/turkish-stemmeR

A Turkish language stemmer for R

Primary LanguageR

turkish-stemmeR

A Turkish language stemmer for R

All studies on Turkish language stemmers have a common statement: stemming of Turkish language is hard. Turkish is an agglutinative language with a highly rich morphological structure. Turkish words are composed of a stem and of affix(es) in the form of suffixes. Suffixes are affixed to the stem according to definite grammatical rules. In addition, both stem and suffixes may be transformed according to the harmony rules. Those rules and their exceptions make stemming harder for Turkish texts. For more about stemming Turkish language please see Eryiğit and Adalı's insightful article titled "An affix stripping morphological analyzer for Turkish."

All text analysis studies require a stemmer at one point. This R code attempts to stem Turkish words with a simple approach. It first extracts syllables of the given word and then tries to identify the stem by comparing syllables with a list of suffixes and their allomorphs. If any suffix is identified it is removed and then remaining word is searched in a list of Turkish words. If there is a match in the word list, it is returned as the stem. Otherwise function reiterates with the new word. If it can't stem, it returns the given word.

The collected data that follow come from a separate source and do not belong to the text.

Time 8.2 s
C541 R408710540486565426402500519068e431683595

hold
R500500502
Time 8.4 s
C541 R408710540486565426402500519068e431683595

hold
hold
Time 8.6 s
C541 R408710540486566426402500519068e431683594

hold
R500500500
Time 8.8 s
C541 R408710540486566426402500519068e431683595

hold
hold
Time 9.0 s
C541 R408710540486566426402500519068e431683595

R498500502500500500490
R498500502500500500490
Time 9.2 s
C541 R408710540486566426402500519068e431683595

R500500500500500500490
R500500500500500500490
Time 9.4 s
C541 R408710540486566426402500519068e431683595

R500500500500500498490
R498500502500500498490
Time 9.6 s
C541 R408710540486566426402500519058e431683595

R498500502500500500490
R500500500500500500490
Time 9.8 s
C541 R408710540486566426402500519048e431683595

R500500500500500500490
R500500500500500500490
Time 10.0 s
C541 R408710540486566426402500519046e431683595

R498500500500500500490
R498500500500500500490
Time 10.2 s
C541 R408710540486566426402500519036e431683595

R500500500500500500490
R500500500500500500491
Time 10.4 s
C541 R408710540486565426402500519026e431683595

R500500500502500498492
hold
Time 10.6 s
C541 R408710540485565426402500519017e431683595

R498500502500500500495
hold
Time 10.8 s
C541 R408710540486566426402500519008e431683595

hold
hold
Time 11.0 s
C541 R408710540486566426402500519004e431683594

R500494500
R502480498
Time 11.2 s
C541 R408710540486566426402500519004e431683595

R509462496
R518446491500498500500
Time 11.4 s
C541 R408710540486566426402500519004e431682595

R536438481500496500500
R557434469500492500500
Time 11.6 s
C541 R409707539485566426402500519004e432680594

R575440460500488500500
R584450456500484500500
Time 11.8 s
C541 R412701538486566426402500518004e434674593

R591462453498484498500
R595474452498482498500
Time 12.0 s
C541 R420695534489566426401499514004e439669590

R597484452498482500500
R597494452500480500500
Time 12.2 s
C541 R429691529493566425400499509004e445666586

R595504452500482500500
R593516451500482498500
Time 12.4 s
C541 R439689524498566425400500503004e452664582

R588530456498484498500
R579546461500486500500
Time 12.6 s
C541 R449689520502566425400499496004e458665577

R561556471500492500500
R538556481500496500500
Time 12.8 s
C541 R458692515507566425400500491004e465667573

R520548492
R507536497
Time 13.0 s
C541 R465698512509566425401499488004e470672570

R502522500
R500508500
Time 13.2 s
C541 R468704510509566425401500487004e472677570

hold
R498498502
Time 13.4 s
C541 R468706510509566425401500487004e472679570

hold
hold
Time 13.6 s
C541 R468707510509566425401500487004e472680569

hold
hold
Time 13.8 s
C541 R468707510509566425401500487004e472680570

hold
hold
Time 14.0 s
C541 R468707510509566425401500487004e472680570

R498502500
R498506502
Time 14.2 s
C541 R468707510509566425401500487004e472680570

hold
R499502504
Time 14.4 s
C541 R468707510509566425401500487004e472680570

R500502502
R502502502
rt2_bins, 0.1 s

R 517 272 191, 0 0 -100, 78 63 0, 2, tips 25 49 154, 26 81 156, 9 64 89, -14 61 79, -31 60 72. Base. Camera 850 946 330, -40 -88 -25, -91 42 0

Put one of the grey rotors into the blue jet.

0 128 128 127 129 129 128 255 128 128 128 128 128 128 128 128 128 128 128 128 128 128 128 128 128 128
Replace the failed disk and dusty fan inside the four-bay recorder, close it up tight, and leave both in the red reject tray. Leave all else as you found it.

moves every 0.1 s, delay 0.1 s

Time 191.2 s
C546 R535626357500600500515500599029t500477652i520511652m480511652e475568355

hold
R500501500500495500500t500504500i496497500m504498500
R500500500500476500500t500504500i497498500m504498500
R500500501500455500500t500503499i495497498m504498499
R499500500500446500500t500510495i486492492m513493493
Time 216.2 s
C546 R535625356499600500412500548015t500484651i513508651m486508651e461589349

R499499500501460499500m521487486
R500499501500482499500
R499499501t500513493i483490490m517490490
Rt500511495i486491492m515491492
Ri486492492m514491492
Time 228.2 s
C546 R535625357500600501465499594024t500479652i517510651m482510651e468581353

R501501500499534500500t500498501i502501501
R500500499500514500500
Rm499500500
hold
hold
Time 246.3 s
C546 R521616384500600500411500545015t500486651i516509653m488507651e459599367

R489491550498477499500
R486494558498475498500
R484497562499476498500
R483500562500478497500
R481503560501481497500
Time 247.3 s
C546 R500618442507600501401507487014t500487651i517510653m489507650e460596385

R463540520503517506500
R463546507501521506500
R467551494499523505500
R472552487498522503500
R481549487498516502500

Once the functions are loaded into R environment you can begin to stem by using stemmer function:

stemmer("kitaplar")
Currently, it stems only noun suffixes. That is because nouns are more interesting for text analysis purposes. The word list is highly important for the accuracy, so a better word list would definitely increase the quality of stemming. Finally, foreign words may cause problem, so it is better to remove them from the text before feeding it into the function.